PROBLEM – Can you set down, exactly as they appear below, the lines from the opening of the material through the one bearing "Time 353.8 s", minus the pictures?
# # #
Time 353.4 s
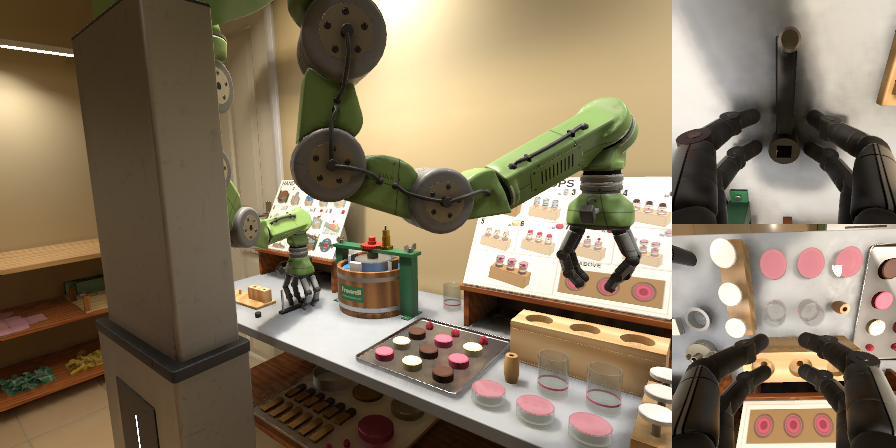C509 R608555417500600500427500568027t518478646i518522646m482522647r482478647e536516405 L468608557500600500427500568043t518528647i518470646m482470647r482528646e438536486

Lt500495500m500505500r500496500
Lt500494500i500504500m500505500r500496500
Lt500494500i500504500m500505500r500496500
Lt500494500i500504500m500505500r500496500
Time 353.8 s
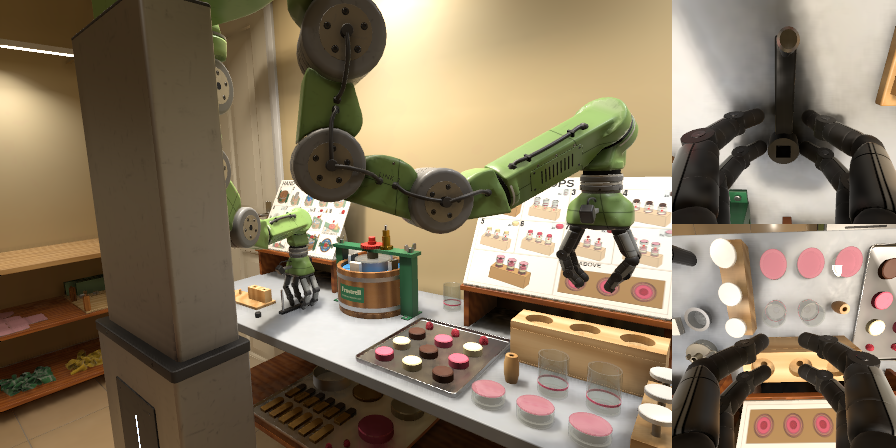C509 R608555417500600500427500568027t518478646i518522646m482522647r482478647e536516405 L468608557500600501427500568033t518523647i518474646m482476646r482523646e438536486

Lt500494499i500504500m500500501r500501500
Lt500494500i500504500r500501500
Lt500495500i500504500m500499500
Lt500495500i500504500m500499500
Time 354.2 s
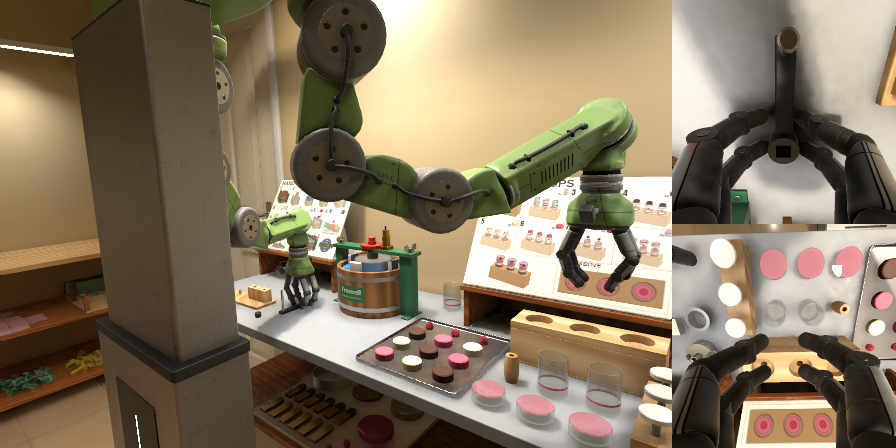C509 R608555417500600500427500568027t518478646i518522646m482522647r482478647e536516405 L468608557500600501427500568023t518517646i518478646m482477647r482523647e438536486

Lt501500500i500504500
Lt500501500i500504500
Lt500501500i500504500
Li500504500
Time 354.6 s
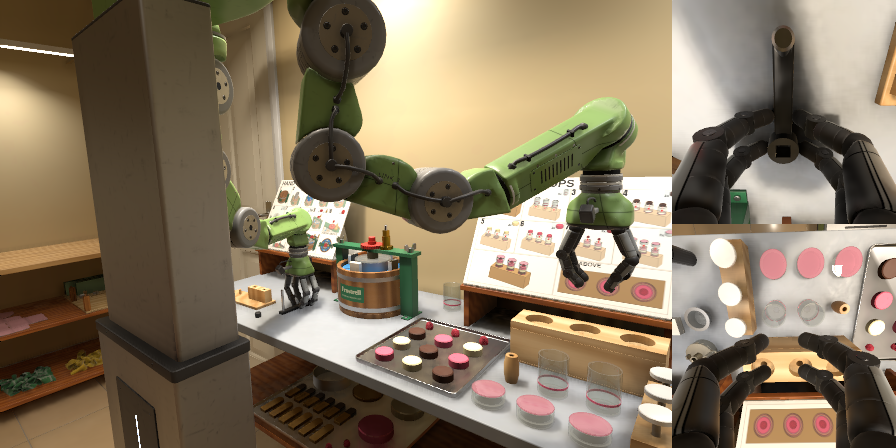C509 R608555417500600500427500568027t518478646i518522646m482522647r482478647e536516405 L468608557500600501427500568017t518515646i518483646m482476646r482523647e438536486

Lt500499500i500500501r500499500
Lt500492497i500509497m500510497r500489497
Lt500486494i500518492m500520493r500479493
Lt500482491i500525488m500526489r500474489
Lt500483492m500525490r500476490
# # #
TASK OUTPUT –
Time 353.4 s
C509 R608555417500600500427500568027t518478646i518522646m482522647r482478647e536516405 L468608557500600500427500568043t518528647i518470646m482470647r482528646e438536486

Lt500495500m500505500r500496500
Lt500494500i500504500m500505500r500496500
Lt500494500i500504500m500505500r500496500
Lt500494500i500504500m500505500r500496500
Time 353.8 s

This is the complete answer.